[Seaside] [BUG] in IAHtmlParser

Fri, 29 Mar 2002 14:14:14 -0800 (PST)

On Fri, 29 Mar 2002, Damon Anderson wrote:

> One particularly invalid use of HTML that I see constantly is sticking
> <FORM> and related tags in between bits of the table. The browser
> doesn't render anything between <TR> and <TD>, for example, so the
> paragraph breaks that <FORM> normally puts into the document don't ruin
> the careful table-based formatting that the designer is attempting. And
> I've seen opening <FORM>s at a different "level" in the table than the
> closing </FORM>, which causes tag overlap like above. It's totally
> wrong, but if the browser accepts it why can't the parser? That's the
> reaction I get from the designers, anyway.

Hmm, yes, that breaks things pretty badly.  Thanks for the example, it's
about to be added to the unit tests.

> Also, I meant catch-up to the browser, not to the spec. And not only the
> browser, but anything else which is going to be processing the HTML
> after my parser had gotten its hands on it: ColdFusion, JSP, etc.
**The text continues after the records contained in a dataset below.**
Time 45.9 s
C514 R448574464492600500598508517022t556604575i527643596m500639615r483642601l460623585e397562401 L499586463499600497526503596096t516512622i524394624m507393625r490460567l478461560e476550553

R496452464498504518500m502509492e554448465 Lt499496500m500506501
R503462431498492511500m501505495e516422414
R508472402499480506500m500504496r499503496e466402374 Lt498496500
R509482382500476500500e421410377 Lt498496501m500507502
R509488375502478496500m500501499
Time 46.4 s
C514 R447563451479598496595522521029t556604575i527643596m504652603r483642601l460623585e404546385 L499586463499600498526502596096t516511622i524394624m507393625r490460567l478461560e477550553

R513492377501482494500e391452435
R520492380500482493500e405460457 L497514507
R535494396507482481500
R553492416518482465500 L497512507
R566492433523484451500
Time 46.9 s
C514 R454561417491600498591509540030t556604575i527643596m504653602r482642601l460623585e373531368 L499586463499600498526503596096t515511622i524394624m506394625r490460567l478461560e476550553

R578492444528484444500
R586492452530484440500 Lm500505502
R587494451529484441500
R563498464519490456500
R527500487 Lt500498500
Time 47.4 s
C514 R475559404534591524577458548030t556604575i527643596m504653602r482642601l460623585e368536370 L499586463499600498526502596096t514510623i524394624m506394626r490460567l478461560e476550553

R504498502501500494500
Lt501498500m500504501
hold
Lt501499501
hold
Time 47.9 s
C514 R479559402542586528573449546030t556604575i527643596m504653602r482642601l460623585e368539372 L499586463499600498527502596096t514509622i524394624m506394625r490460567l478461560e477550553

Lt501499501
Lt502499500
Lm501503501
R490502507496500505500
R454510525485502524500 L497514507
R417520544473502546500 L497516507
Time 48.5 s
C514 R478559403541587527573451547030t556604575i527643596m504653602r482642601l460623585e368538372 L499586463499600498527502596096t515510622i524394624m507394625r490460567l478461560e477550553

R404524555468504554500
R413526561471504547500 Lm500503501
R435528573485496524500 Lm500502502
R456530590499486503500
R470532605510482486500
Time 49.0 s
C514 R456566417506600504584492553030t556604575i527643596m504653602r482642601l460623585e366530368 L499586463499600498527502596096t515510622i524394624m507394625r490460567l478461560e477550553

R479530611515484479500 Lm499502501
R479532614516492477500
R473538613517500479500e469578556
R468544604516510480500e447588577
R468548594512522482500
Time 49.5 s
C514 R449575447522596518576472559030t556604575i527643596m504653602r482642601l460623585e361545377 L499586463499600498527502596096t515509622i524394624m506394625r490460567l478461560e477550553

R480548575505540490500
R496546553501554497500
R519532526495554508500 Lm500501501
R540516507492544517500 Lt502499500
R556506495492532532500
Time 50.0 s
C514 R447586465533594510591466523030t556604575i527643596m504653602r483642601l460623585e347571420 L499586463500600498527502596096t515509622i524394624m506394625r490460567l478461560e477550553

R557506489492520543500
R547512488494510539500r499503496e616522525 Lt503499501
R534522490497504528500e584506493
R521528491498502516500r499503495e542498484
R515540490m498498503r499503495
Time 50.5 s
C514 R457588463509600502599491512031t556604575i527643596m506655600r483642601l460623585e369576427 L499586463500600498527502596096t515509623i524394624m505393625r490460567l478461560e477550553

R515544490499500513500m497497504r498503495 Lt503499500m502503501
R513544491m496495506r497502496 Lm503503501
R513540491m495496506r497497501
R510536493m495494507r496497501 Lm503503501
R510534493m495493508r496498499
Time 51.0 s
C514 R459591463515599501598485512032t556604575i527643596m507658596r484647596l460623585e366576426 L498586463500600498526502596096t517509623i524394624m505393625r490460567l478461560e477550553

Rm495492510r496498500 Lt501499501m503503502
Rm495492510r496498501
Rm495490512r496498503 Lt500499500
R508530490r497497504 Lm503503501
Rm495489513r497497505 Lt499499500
I
> don't think that a parser can realistically keep up with all of those
> variations. (This doesn't apply to seaside, of course, I'm just
> justifying my decisions at this point.)

Absolutely true.  In the case where you're dealing with non-HTML tags,
trying to follow a spec is madness.

> That's the kind of situation where I think a lax parser is necessary. It
> definitely isn't ideal at all, but thinking about how the next *TML
> standard will make things easier doesn't get the project done today. I
> don't mean any offense, I'm just trying to be realistic.

No offense taken.  I think we agree on the goals, just not on the way to
achieve them.  I too think the parser should be as lax as possible, but I
think of not requiring explicit </p> tags as being more lax, not less.  I
do want the parser to be able to reasonably handle whatever HTML the
designers throw it, although in the case of Seaside we can assume that
this only includes known HTML tags, not CFML, JSP, etc.  The first step is
to take part of your advice and store dangling close tags as text - this
should satisfy the byte-identical output constraint.  However, if the
structure of something as awful as "<tr><form><td>foo</td></tr></form>" is
ever significant (say those tr and td are both repeating), I really have
no clue how to properly handle that... I don't think either of our
approaches will always build a useful tree from such stuff.

I wonder if there's some selective broadening that could be done to the
spec to handle such cases better while still being smart about things like
omitted </li> tags?